M. Rémusat attachait une confiance entière à cette liste de patriarches qu’il avait découverte. Les principales époques qu’elle assigne au développement du bouddhisme s’accordent assez bien avec le peu qu’on sait de l’histoire de cette religion, et avec les traditions des autres peuples de l’Orient qui l’ont embrassée, notamment des Cingalais. Cependant, quoi qu’en dise M. Rémusat, il est difficile que chacun des patriarches ait eu une vie moyenne de soixante dix-neuf ans. Ce qu’il me semble alléguer de plus décisif pour établir que la liste n’a pas été forgée après coup, c’est que, sur le nombre total des patriarches, il y en a deux dont l’époque n’est pas indiquée, et huit pour lesquels on se borne à un rapprochement indéfini avec les règnes des empereurs chinois. Un faussaire, dit M. Rémusat, n’eût pas manqué de donner toutes les dates avec une feinte exactitude : cela est vrai, mais sans recourir à un faussaire, sans admettre que toutes les dates soient inventées, on peut croire qu’il y a eu dans cette série des lacunes, et qu’elles ont été remplies arbitrairement ; le monument n’en est pas moins très important. Il suffit que la vraisemblance de l’ensemble soit constante, il n’est pas besoin que la certitude des détails soit démontrée.

Le cosmopolitisme, qui est l’essence de la religion de Bouddha, a dû susciter, dès l’origine, des missionnaires dans son sein, et faciliter par là les conquêtes de son prosélytisme. Aussi voit-on, cent soixante-sept ans avant Jésus-Christ, le vingt-deuxième patriarche voyager jusqu’à Fergana, dans la petite Boucharie, à quatre cents lieues de l’Inde, du pays arrosé par les fleuves sacrés, et hors duquel, selon les Brahmanes, il n’est point de salut.

Ceux-ci commencèrent par tolérer la secte nouvelle qui s’était détachée de leur religion, et se bornèrent, pendant plusieurs siècles, à la condamner comme hérétique ; sitôt qu’ils commencèrent à la redouter, ils la persécutèrent. Le bouddhisme alors chercha un refuge au midi, dans l’île de Ceylan. Cette île, déjà célèbre dans les traditions brahmaniques, théâtre des aventures qui remplissent une partie du Ramayana, et d’où Rama enleva sa femme Sita, par le secours de son ami, le roi des Singes ; Ceylan devint le sanctuaire de la religion rivale.

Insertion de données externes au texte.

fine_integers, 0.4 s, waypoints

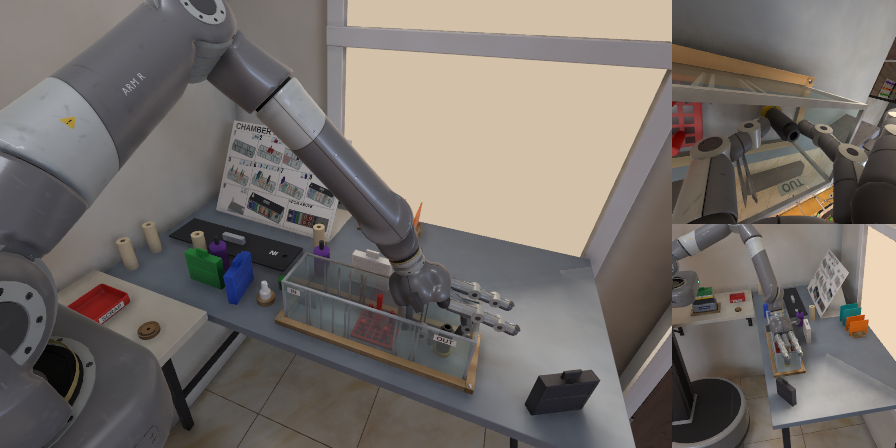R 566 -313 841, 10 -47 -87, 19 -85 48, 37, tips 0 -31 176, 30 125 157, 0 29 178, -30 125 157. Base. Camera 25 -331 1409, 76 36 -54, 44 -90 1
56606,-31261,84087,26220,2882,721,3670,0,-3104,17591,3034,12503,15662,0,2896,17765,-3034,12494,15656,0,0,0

MM. E. Burnouf et Lassen qui, dans leur essai sur le pali, ont su rattacher à leurs découvertes philologiques des éclaircissemens importans pour l’histoire des religions, ont démontré que, du sixième siècle avant notre ère, datait la transplantation du bouddhisme à Ceylan ; ils ont fort bien établi qu’il a passé de là (en 543 avant Jésus-Christ) dans l’Inde ultérieure, chez les Birmans, dans le Pégu, à Siam, en même temps qu’il pénétrait aussi à Java.

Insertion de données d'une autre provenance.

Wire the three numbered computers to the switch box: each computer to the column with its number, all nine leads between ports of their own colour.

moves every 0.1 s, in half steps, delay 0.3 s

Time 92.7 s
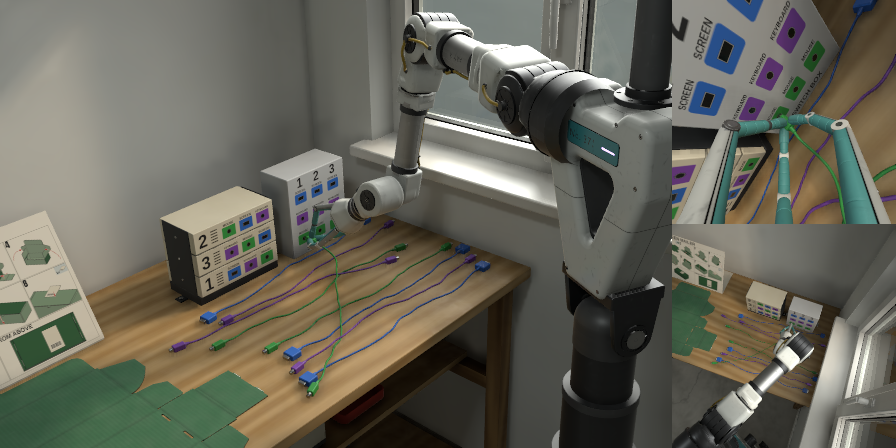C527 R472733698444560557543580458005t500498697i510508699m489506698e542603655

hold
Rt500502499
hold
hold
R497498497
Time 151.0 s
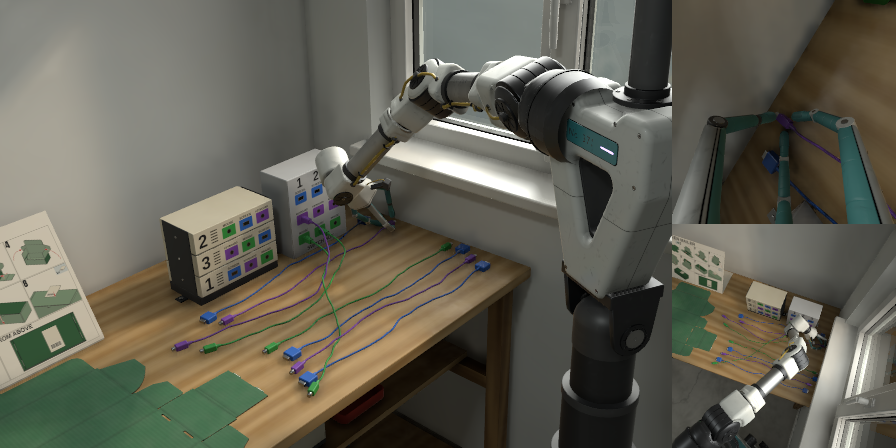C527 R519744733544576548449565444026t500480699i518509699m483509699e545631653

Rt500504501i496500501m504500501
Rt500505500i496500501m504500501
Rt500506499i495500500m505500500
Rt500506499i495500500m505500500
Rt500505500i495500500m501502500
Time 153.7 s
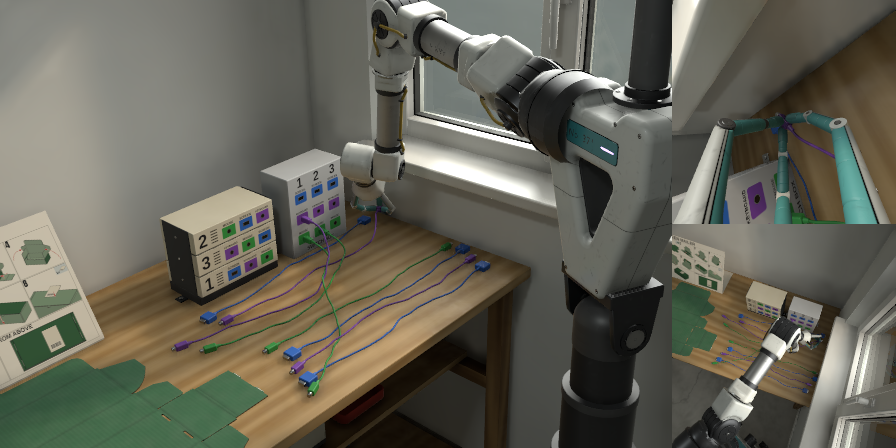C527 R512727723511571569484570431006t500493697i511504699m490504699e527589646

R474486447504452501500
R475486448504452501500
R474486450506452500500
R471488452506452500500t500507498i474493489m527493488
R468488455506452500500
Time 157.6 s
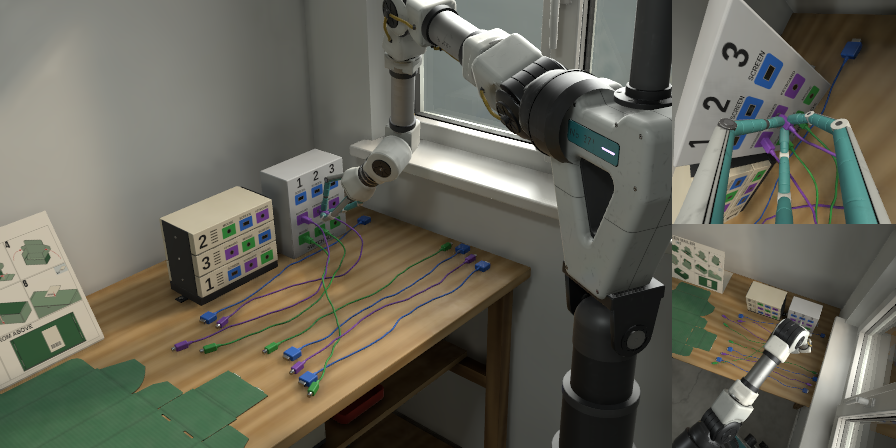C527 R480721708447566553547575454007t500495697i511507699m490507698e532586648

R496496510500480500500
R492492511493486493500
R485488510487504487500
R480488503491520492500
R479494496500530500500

Ainsi la religion persécutée allait s’étendant au sud et à l’orient de son berceau ; elle ne tarda pas à se répandre dans un pays immense où elle est devenue la foi du plus grand nombre, et où son histoire rentre plus particulièrement dans le sujet de cette notice ; elle s’établit à la Chine.

Près de quatre siècles avant Jésus-Christ (390), quelques livres bouddhistes y avaient déjà pénétré, et avaient été traduits en chinois, mais ce ne fut qu’environ neuf cents ans après, à la fin du cinquième siècle de notre ère, que le vingt-huitième patriarche bouddhiste, nommé Bodhi-Dharma, transporta de l’Inde avec lui le centre de la religion dont il était le chef, dans l’empire du milieu.

Les Chinois lui donnent le nom de Ta-Mo, et à cause de ce nom il a été confondu, tantôt avec saint Thomas, tantôt avec un certain Thomas, disciple de Manès ; mais la date de sa mort (491 ans après Jésus-Christ), avérée par le témoignage irrécusable de l’histoire chinoise contemporaine, met au néant ces suppositions erronées. Cette époque coïncide d’une manière remarquable avec la grande persécution du bouddhisme dans l’Inde. Ce fut alors en effet que la haine sourde que les brahmanes nourrissaient depuis long-temps contre les bouddhistes éclata par un horrible massacre. Il paraît que les inimitiés philosophiques furent de moitié dans cette persécution avec l’intolérance sacerdotale, car c’était un philosophe de la secte, il est vrai, la plus théologique, appelée Mimansa, ce Khourila-Batta qui souleva contre les sectateurs de Bouddha les chefs et les populations de l’Inde, et qui fit retentir ce terrible anathème. « Depuis la mer du midi jusqu’au pied de l’Himalaya couvert de neige, que celui qui épargnera les femmes ou les enfans des bouddhistes soit livré à la mort. »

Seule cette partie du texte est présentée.